Sponsors would be wise, Nwajei says, to move from a site-identification approach to more of a patient-identification approach. In other words, meet patients where they are. She reminds that not all patients have access to the investigators that sponsors choose. Ways sponsors can increase access to a study, she says, is by creating hub-and-spoke models, decentralized clinical trials ( in countries where permitted), and partnerships with community hospitals. She adds that this barrier also can be bridged by increasing community engagement. Sponsors’ presence among religious groups and at recreational centers, for instance, can go a long way toward building trust in ― and their understanding of ― these communities.
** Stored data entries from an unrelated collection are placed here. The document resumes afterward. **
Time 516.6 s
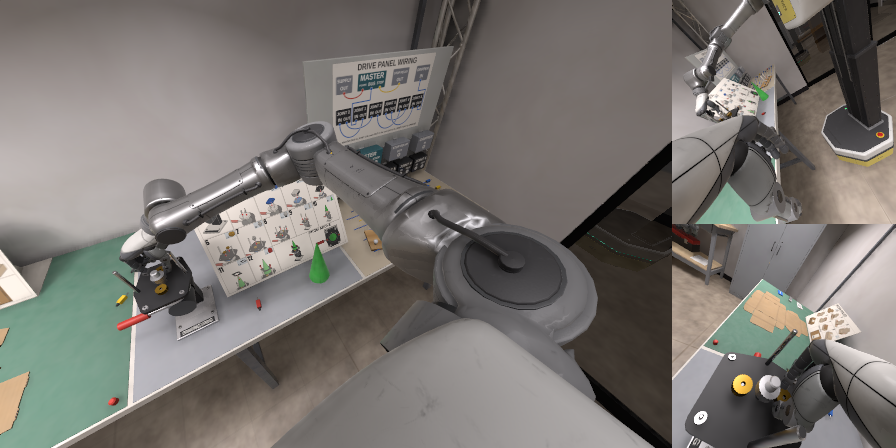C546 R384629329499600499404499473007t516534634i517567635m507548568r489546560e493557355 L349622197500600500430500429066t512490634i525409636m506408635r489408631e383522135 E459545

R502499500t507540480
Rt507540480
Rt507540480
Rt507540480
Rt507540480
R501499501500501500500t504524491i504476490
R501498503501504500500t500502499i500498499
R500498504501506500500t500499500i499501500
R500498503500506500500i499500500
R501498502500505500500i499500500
Just as it is important to continuously collect feedback, Nwajei says that keeping patients engaged throughout the process boosts retention. On an individual level, she says participants feel valued when they receive personalized messages (which can be automated), such as birthday greetings, remembering special life events, and engaging one-on-one during visits. On a global scale, she notes, sponsors can harness digital media to push awareness.

Building trust while keeping ethics and regulations in mind

Sponsors must possess a high level of cultural competence in order to build trust in underserved communities. They should know and understand how people of various demographic groups want to receive information, says Dezbee McDaniel, cofounder/CEO of CliniSpan Health. CliniSpan uses AI-driven influencer matching technology to promote patient education and engagement.McDaniel emphasizes that “nothing works in today’s world of marketing without the integration of social media platforms, and that is true for patient education and engagement as well.

Ethical considerations for leveraging social influencers, however, are centered on information sharing and data privacy. These are universal industry concerns, regardless of the medium. Another red flag regarding social media is the sheer amount of misinformation shared. Sponsors must carefully choose communication partners to ensure the accuracy of information. Failure to do so will erode the trust they have worked so hard to develop within patient communities.

McDaniel says social media is not highly regulated industry wide, but more stringent regulation is on the horizon. That means it is up to sponsors and their recruitment partners to set specific guidelines on how to share content and how to engage the public.

In conclusion

Sponsors seeking to recruit trial participants from marginalized communities must first earn their trust. To do this, they must elicit feedback from patients and then act upon that input. They must ensure that their study teams are diverse, reflecting the target population and providing a certain level of comfort. They must immerse themselves in these communities to learn communication preferences, address challenges to participation, and understand cultural nuances that could impact the decision to join a clinical trial.